Самыми близкими друзьями Кузмина были в ту пору Радловы. Кузмин очень любил Анну Дмитриевну Радлову, называл ее «поэтом с большим полетом и горизонтами» и восхищался ее внешностью, в которой находил черты сходства с Линой Кавальери[24], но вместе с тем и что-то лошадиное: «Помесь лошади с Линой Кавальери». Дружба распространялась на все семейство Радловых, то есть на Сергея Эрнестовича, известного режиссера, а также на его брата Николая Эрнестовича, очень образованного и остроумного человека, превосходного критика, но неважного художника.
Впрочем, ирония Михаила Алексеевича не щадила и друзей. Про Анну Дмитриевну ему случалось говорить, что она «генеральша бестолковая», а на Николая Эрнестовича он досадовал за портрет, написанный в двадцатых годах, а позднее находившийся в Пушкинском Доме. Кузмин изображен там держащим в руках свою книгу «Нездешние вечера».
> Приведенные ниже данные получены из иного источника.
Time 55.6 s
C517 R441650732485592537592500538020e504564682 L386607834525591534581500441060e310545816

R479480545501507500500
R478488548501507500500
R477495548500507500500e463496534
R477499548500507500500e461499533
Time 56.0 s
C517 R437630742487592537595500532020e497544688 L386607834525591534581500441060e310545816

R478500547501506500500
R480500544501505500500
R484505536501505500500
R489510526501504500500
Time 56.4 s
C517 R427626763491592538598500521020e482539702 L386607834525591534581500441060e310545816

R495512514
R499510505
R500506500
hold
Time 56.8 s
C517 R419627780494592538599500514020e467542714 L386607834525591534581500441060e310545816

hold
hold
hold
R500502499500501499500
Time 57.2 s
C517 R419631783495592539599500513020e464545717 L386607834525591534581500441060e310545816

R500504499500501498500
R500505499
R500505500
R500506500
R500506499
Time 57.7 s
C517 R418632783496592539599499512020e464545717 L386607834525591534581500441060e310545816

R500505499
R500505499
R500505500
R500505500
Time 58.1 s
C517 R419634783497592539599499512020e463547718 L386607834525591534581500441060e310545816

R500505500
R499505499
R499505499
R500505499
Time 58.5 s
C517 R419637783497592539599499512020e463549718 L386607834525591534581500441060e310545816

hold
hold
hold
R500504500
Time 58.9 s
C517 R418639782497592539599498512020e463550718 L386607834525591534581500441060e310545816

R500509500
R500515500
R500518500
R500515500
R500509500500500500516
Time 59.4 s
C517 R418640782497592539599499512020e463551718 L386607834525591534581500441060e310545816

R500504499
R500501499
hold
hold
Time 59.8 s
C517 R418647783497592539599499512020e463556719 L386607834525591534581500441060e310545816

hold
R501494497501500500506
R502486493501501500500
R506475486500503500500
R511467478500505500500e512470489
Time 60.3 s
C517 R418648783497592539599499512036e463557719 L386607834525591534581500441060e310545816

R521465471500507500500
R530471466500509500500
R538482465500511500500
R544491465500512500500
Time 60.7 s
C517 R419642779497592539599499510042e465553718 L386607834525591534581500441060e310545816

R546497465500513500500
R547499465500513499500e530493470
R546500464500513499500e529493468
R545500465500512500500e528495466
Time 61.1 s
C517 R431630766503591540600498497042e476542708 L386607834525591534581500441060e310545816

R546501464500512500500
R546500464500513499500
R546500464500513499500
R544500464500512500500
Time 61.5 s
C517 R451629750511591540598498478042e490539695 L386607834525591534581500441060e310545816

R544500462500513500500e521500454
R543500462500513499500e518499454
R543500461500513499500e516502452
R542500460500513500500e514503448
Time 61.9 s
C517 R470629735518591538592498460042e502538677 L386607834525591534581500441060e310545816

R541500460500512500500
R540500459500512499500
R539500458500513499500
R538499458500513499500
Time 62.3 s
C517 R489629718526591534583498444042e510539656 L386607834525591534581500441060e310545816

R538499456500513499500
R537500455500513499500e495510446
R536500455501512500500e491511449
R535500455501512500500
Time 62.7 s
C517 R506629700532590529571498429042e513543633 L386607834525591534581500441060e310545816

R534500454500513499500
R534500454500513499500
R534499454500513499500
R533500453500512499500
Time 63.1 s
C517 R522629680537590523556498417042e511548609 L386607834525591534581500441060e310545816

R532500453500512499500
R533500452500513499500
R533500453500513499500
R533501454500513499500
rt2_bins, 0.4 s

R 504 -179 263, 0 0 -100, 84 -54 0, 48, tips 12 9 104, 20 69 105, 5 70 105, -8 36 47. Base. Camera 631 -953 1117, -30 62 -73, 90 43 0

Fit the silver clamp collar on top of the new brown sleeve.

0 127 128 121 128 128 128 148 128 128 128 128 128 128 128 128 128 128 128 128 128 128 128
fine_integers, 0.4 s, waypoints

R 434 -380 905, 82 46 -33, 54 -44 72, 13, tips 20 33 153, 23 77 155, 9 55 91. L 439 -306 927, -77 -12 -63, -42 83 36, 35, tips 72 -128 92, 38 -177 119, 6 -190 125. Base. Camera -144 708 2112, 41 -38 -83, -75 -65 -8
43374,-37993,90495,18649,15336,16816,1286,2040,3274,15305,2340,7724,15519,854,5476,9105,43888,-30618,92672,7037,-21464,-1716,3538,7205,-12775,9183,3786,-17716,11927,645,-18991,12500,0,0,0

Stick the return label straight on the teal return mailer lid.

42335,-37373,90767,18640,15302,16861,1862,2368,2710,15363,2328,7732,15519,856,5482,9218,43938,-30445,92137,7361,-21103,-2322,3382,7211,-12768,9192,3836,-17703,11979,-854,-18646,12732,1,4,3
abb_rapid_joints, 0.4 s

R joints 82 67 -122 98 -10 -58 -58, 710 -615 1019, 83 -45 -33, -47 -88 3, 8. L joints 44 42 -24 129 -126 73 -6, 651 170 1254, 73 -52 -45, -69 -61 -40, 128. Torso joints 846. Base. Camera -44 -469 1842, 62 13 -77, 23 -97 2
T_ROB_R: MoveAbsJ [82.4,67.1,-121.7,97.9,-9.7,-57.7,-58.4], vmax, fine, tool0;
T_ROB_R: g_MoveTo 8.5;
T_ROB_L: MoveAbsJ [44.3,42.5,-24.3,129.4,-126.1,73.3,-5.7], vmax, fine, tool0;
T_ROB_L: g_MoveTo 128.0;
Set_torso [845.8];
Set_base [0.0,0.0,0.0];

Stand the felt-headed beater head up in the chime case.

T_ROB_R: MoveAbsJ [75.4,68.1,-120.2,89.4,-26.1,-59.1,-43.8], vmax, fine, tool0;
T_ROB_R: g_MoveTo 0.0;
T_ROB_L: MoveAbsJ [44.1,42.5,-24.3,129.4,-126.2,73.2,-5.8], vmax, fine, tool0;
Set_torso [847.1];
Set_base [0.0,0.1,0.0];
Мне, по службе в Русском музее, пришлось однажды взять этот портрет из Пушкинского Дома на какую-то выставку. Автомобиля мне, естественно, не полагалось, и я шел с Васильевского острова пешком с портретом в руках. Когда я рассказал об этом Кузмину, он посмеялся, а потом проговорил полушутя, полувсерьез, и как-то совсем по-детски:
– А я-то думал, что вы мне друг. Только подумать, вы несли в руках эту гадость, шли с ней через мост и не выбросили в Неву!
– Почему вы считаете портрет таким плохим? – спросил я.
– Вы же его видели. Что уж тут комментировать! – ответил Михаил Алексеевич. – К тому же что за нелепая мысль изображать меня с моей собственной книгой! Я никогда не читаю моих книг. Я в них вижу одни только недостатки.
И, помолчав, прибавил:
– Впрочем, если бы эти стихи написал кто-нибудь другой, они мне, может быть, нравились бы.
Знакомые Радловых становились знакомыми и посетителями Кузмина. Это были артисты, люди театра, художники. Кузмин часто говорил, что всю свою жизнь прожил среди художников. В молодости он был близок с Сомовым и со всем кругом старшего поколения «Мира искусства», позже – с Судейкиным и особенно с Сапуновым. Все они так или иначе отразились в поэзии Кузмина, а иные имели на нее немалое влияние.